My little happy list pep talk helped me cheer up yesterday, and when my big box of meds arrived at work, I didn't even freak out like I thought I would. Part of what made me start to snap out of it was that I met a former co-worker for lunch. She's a pretty upbeat person overall, but she is on medication for depression and has been for a long time. She's 36, single, has a job she hates, lives alone in a tiny one bedroom condo, and all of her family live 8 hours away. She would like to have a guy in her life, but it never seems to work out. She decided a long time ago that she probably wasn't cut out for kids, and she is not really bothered about it. I wonder though. If she had the right guy suddenly, would she change her mind?

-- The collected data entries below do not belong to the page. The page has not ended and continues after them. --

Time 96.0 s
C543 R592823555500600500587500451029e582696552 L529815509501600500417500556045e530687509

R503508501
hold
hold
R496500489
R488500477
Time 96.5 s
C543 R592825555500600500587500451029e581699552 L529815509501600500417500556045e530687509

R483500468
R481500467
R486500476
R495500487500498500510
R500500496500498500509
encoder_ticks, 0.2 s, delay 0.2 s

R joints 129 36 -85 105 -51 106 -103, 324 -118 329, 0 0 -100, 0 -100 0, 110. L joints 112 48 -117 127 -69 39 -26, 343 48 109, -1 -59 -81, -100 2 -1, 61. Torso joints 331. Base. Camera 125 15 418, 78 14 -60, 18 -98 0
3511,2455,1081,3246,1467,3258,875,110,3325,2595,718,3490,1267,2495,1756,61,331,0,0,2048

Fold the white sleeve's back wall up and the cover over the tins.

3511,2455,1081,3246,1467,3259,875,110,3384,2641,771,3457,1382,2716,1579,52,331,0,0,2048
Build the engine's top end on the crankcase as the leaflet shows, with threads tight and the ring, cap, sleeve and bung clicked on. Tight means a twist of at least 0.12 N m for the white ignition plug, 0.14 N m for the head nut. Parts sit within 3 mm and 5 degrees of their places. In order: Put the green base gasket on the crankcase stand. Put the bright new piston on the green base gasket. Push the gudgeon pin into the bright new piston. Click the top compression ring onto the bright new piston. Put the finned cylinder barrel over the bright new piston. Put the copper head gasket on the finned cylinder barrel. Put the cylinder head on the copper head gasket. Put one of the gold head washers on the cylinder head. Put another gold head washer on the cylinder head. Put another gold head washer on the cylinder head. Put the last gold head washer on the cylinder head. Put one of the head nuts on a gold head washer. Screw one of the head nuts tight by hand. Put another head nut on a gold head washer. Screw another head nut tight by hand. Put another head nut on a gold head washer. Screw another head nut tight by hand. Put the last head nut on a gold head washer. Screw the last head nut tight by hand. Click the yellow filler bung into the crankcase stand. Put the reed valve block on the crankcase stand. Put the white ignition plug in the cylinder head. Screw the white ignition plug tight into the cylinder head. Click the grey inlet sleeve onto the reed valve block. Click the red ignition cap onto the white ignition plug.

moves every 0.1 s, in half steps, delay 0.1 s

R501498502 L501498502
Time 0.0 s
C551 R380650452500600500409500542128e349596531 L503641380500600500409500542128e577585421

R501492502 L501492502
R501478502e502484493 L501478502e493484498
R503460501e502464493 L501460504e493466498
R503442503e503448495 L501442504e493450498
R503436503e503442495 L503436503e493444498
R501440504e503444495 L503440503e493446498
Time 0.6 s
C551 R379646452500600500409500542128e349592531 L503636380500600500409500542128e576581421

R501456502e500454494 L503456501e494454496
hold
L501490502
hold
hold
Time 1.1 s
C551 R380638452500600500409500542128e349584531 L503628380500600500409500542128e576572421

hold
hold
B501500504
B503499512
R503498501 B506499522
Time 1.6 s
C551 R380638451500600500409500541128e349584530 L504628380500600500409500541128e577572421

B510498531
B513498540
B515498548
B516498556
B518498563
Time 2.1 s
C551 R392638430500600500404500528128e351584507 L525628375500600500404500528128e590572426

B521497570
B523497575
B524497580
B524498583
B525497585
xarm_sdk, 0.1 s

Anyhow, after saying goodbye to her and walking back to my office, I felt guilty for feeling so bad for myself when I have so many great things in my life that others are still searching for. It seems like so many of us IF'ers are in the same boat. We have so much going for us, except this one big glaring exception. That contrast can be so startling that I often lose sight of everything else. So, I need to remember not to take the good things I have for granted.
While I'm feeling more positive, H is really, really depressed. He has been very teary eyed whenever we talk about treatment and has been moping around all week. I've been doing my best to cheer him up, but nothing is helping. He is having a hard time at work right now, so that makes it even worse. Any ideas about how I can help him? He is taking this so hard, which is natural, but I don't want him to drown in it.
Today we're going to a party with some of his friends, and I'm worried that will make things even worse. A lot of the people going to be there have infants we haven't seen yet, and I know we're going to get questioned about our lack of child. I'm afraid my current good mood will go downhill pretty fast, and then I'll have no chance of pulling H out of his funk. At least there is one couple there that has proudly proclaimed that they never intend to have kids. They should be safe to hang out with if the baby talk gets too tough.
1 comment:
Hope you survived the party!
Poor H. I guess the reality of IVF is setting in for him. It is interesting how sometimes husbands and wives experience different emotions during this ivf journey.